Is relativistic event horizon half of Newtonian event horizon?

Question

Is Relativistic event horizon half of Newtonian event horizon?

relativistic escape velocity formula (from $m\phi=E-E_0$) is $v_e=\sqrt{2\phi-(\frac{\phi}{c})^2}$ and the Newtonian version of the formula (from $m\phi=\frac{1}{2}mv_e^2$) is just $v_e=\sqrt{2\phi}$, in both cases $v_e$ is the escape velocity, and $\phi$ is the gravitational potential. (for black hole $v_e=c$)

$R=\frac{GM}{c^2}$ Relativistic event horizon

where R is the radius of the black hole, or the distance from its center to its Relativistic event horizon. This formula gives exactly half the value as that of the standard Newtonian formula $R=\frac{1}{2}R_s$

$R_s=\frac{2GM}{c^2}$ Newtonian event horizon

or

Is the Schwarzschild radius twice the distance from the center of a black hole to its real event horizon?

or

are black holes only half as large as previously believed (according to relativistic effects)?

_{(source: cloudfront.net)}

Answer 1

No. You must have made an error in determining the GR horizon radius.

The radius of the event horizon determined from Newtonian theory (simply determining the distance from a point mass at which the escape velocity equals the speed of light) happens to be the same as the radius rigorously derived from the General Relativistic equations.

This, by the way, is a 'coincidence'. Would you calculate the radius of the photon sphere from Newtonian theory (determining the distance from a point mass at which the centripetal force equates the force of gravity for a test particle moving at the speed of light), you would find a distance that is three times too small compared to the correct General Relativistic expression.

Answer 2

Your question is meaningless. In Newtonian physics, there is no limit to the possible velocities. Light has velocity $c$ but higher velocities can exist. Therefore, you can send something from any distance from any mass fast enough to have escape velocity.

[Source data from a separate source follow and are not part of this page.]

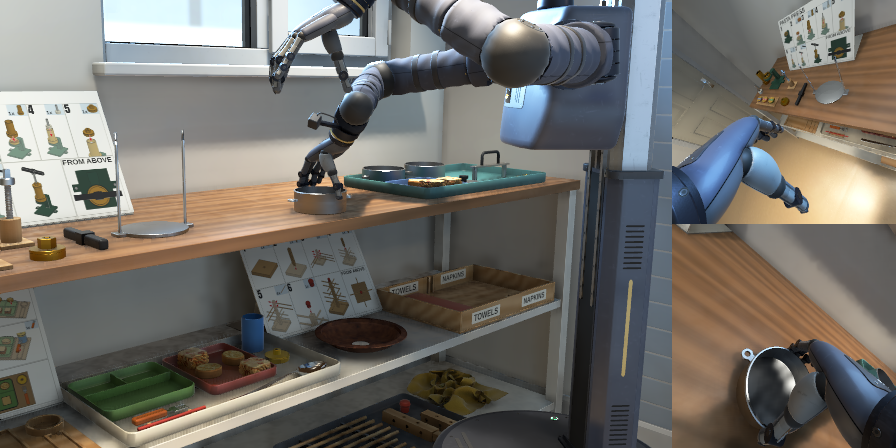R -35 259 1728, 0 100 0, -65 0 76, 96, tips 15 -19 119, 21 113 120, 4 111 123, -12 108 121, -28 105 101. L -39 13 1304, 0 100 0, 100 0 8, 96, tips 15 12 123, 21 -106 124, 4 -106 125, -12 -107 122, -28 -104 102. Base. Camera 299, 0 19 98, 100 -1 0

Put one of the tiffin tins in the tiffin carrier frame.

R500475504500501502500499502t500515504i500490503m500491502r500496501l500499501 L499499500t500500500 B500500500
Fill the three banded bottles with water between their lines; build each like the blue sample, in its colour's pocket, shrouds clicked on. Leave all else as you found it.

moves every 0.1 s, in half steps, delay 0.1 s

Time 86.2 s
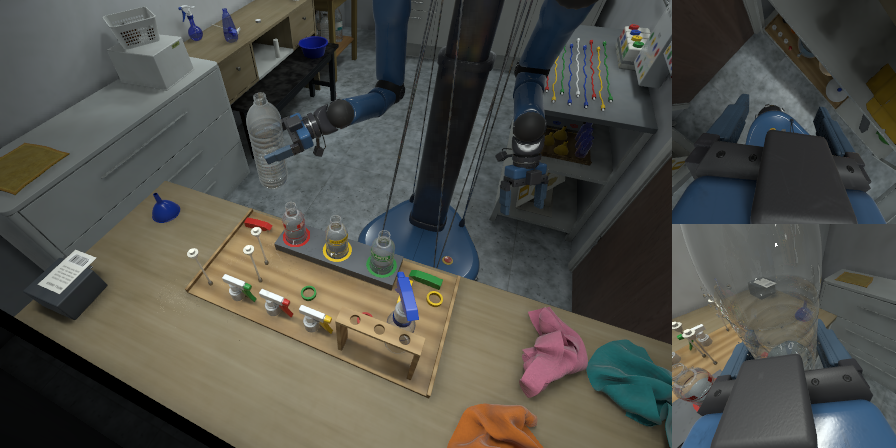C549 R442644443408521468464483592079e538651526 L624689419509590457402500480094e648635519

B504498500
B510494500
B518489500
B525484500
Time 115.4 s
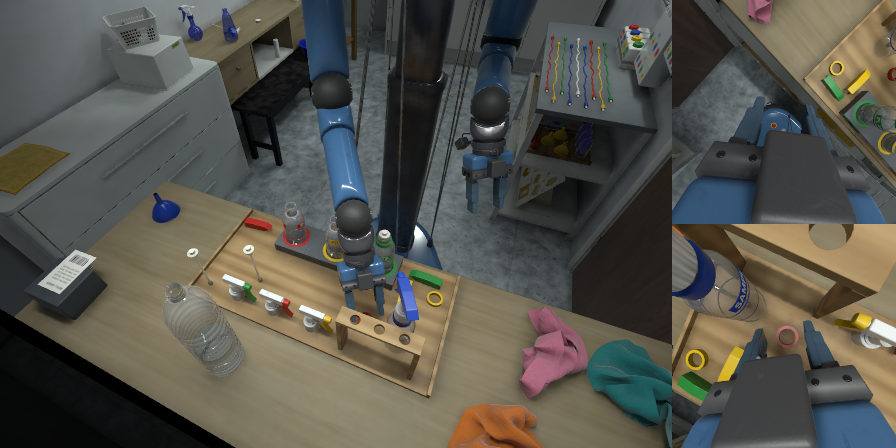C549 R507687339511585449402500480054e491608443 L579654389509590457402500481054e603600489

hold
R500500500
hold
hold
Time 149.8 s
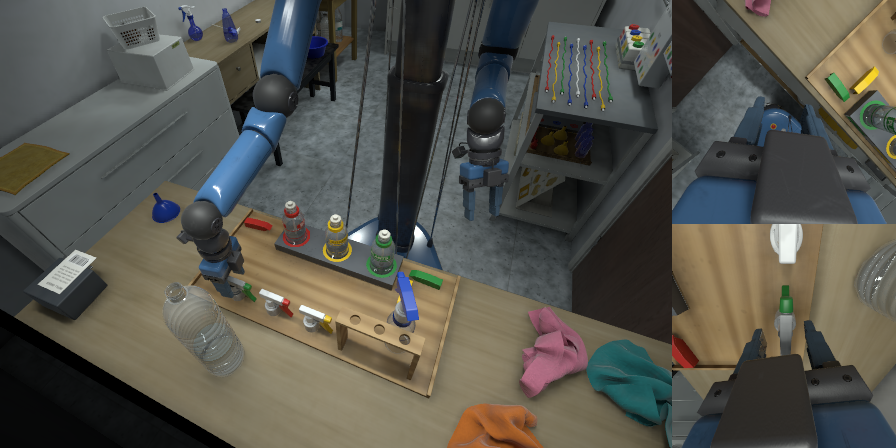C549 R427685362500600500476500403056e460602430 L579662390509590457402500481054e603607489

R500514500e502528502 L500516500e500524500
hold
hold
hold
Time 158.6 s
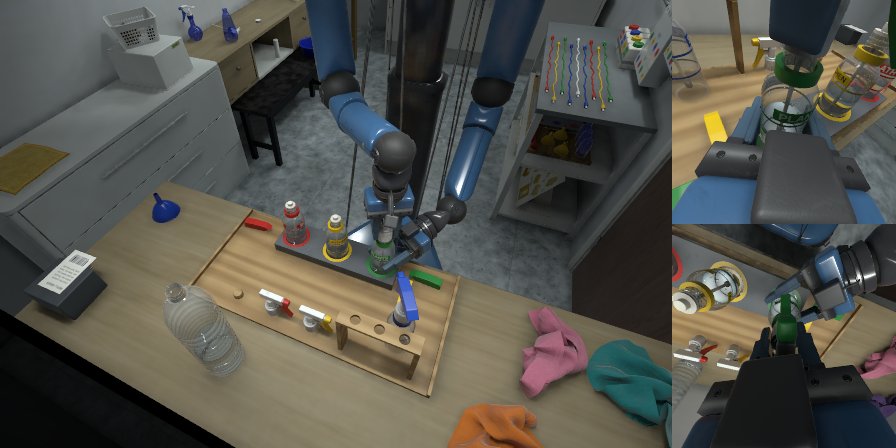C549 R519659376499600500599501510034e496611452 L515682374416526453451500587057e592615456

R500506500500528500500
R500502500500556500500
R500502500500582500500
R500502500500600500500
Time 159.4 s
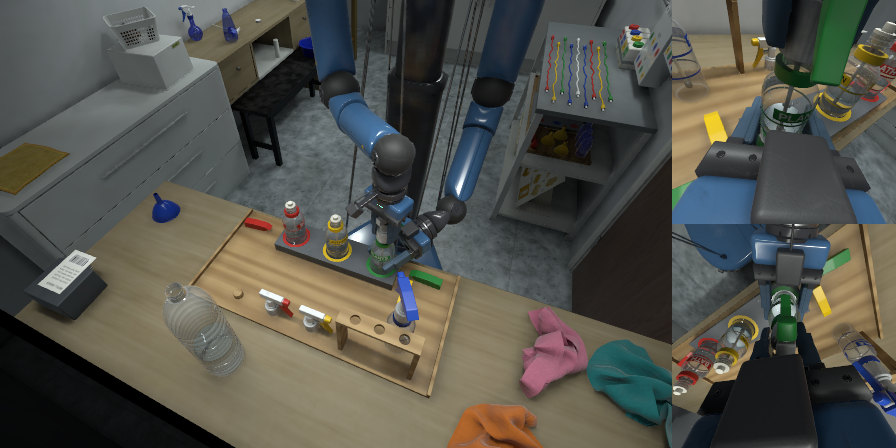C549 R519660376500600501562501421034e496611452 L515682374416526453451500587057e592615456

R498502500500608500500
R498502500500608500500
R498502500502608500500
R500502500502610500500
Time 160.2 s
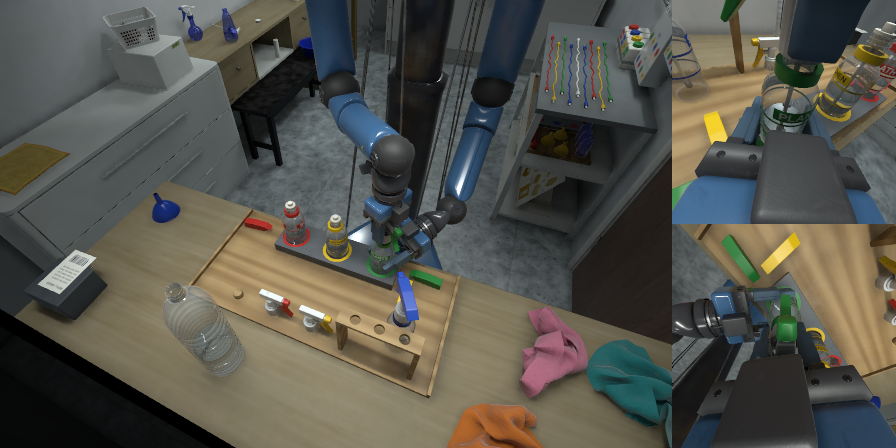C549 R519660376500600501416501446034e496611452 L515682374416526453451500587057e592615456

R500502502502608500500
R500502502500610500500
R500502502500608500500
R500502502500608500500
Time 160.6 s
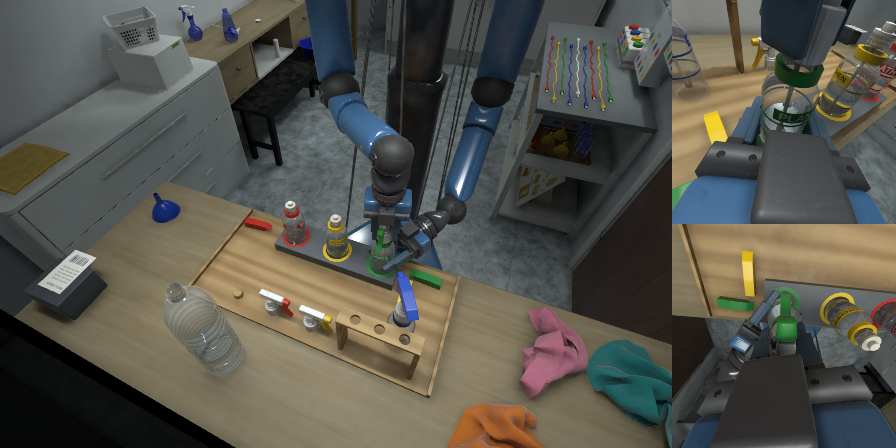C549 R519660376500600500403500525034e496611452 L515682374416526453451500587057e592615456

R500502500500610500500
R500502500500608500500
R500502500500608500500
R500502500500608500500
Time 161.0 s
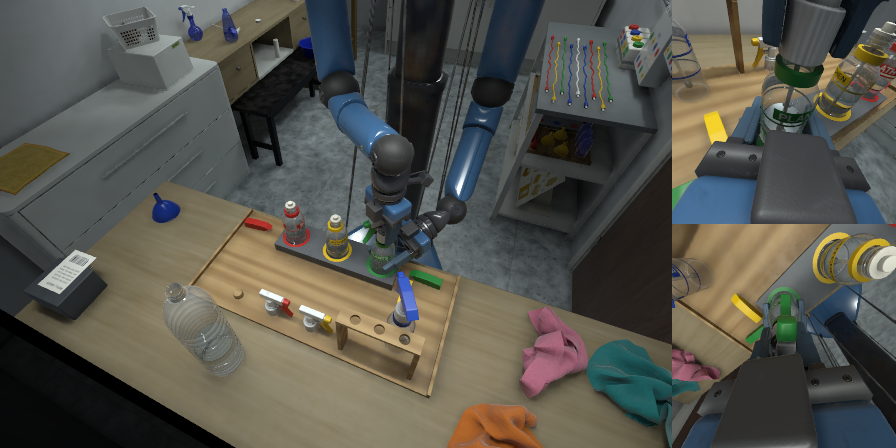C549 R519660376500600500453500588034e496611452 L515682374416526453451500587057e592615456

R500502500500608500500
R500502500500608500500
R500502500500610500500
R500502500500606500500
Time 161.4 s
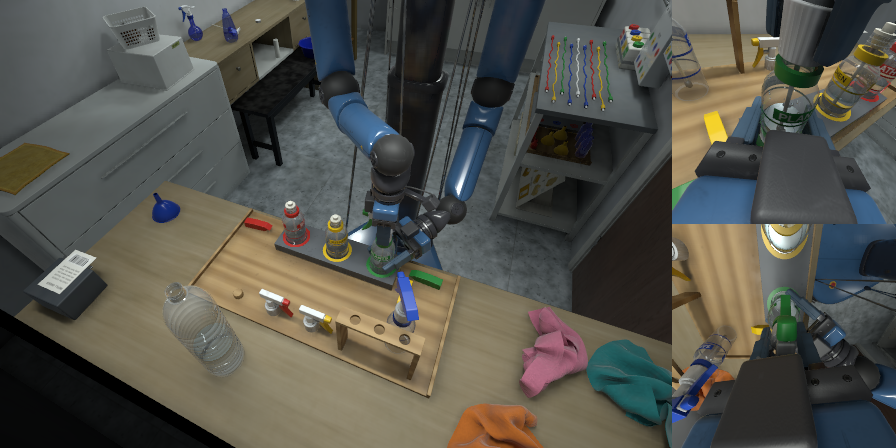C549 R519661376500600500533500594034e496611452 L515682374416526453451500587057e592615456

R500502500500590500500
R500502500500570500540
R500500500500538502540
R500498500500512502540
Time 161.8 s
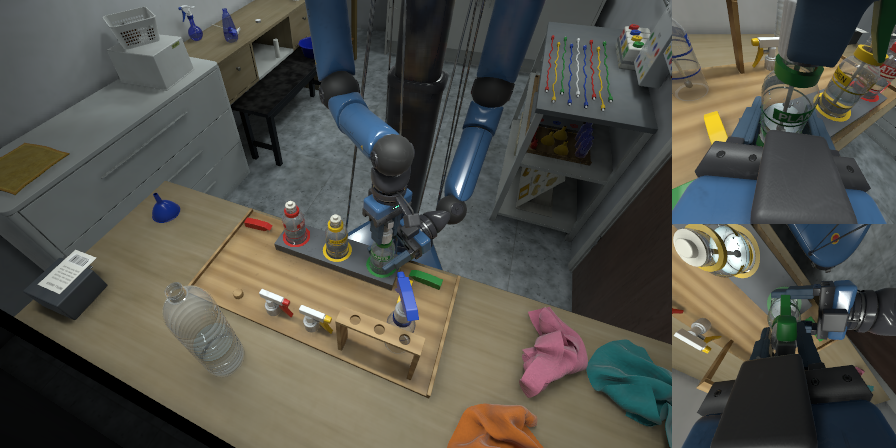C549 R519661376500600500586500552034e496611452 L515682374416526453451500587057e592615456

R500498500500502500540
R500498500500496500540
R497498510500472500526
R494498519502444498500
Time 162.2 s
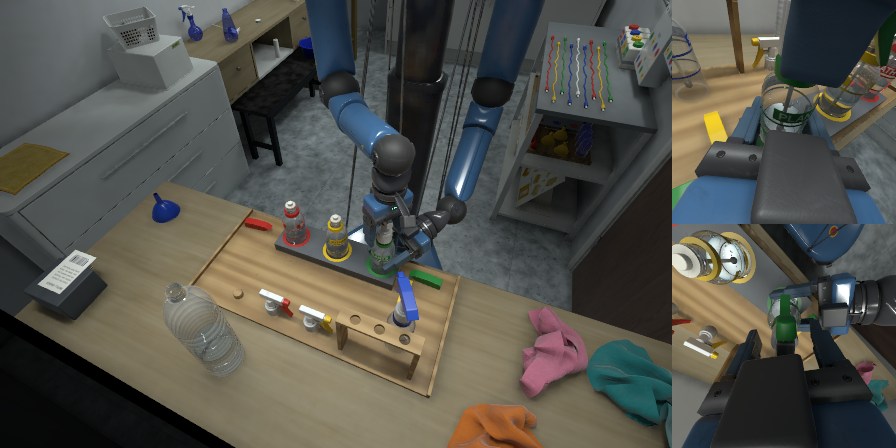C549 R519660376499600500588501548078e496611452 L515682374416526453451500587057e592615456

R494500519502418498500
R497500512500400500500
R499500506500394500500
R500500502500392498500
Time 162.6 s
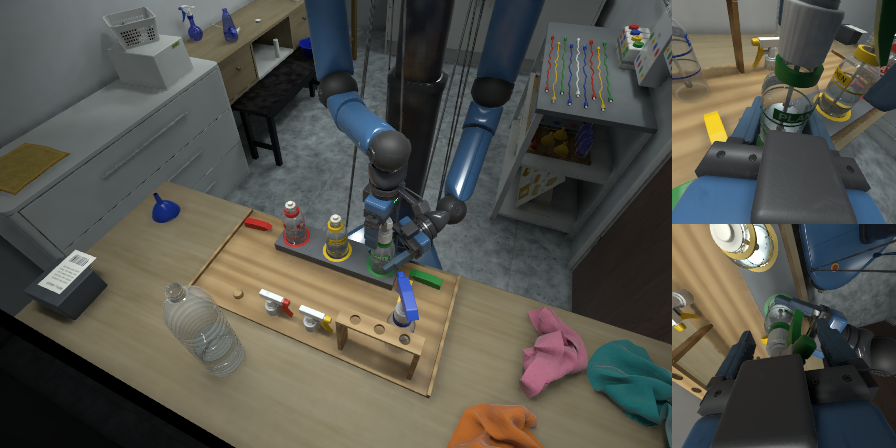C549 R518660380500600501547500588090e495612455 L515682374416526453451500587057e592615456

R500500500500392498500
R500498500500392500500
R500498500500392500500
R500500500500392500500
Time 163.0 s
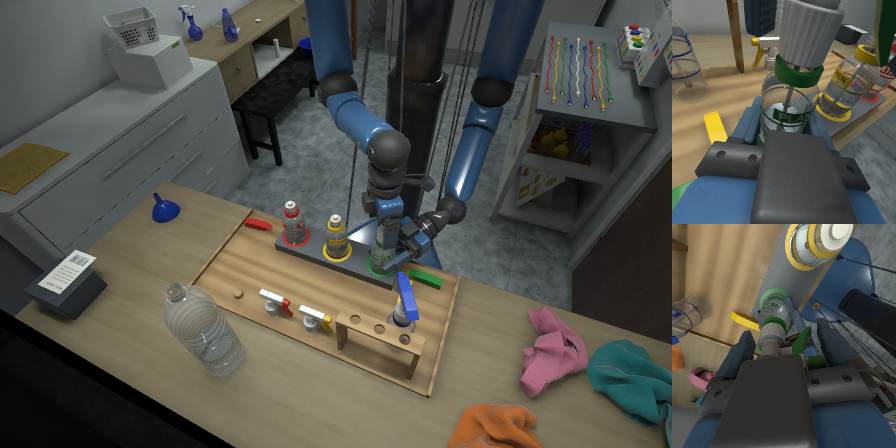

Black holes are a purely GR concept.

And it is easy to prove.

Consider a Newtonian compact object, of mass M and radius not necessarily zero, but small enough to be what you'd call a "Newtonian black hole", say radius less than $\frac {MG}{10c^2}$

Hovering very far from this object, I send in its direction a projectile with a reasonable velocity, much larger than escape velocity from its attraction at this distance. I aim extremely carefully, to have a hyperbolic trajectory that passes, say at a distance $\frac {MG}{5c^2}$, so it does not crash into the object. Well within what you would like to call its "horizon". Of course my projectile has acquired in the process a speed much higher than $c$, but we are in Newtonian physics, aren't we ? So it is OK.

Since the trajectory is hyperbolic, it will get out of the gravitational potential with more than the escape velocity.

There can be no horizon in Newtonian physics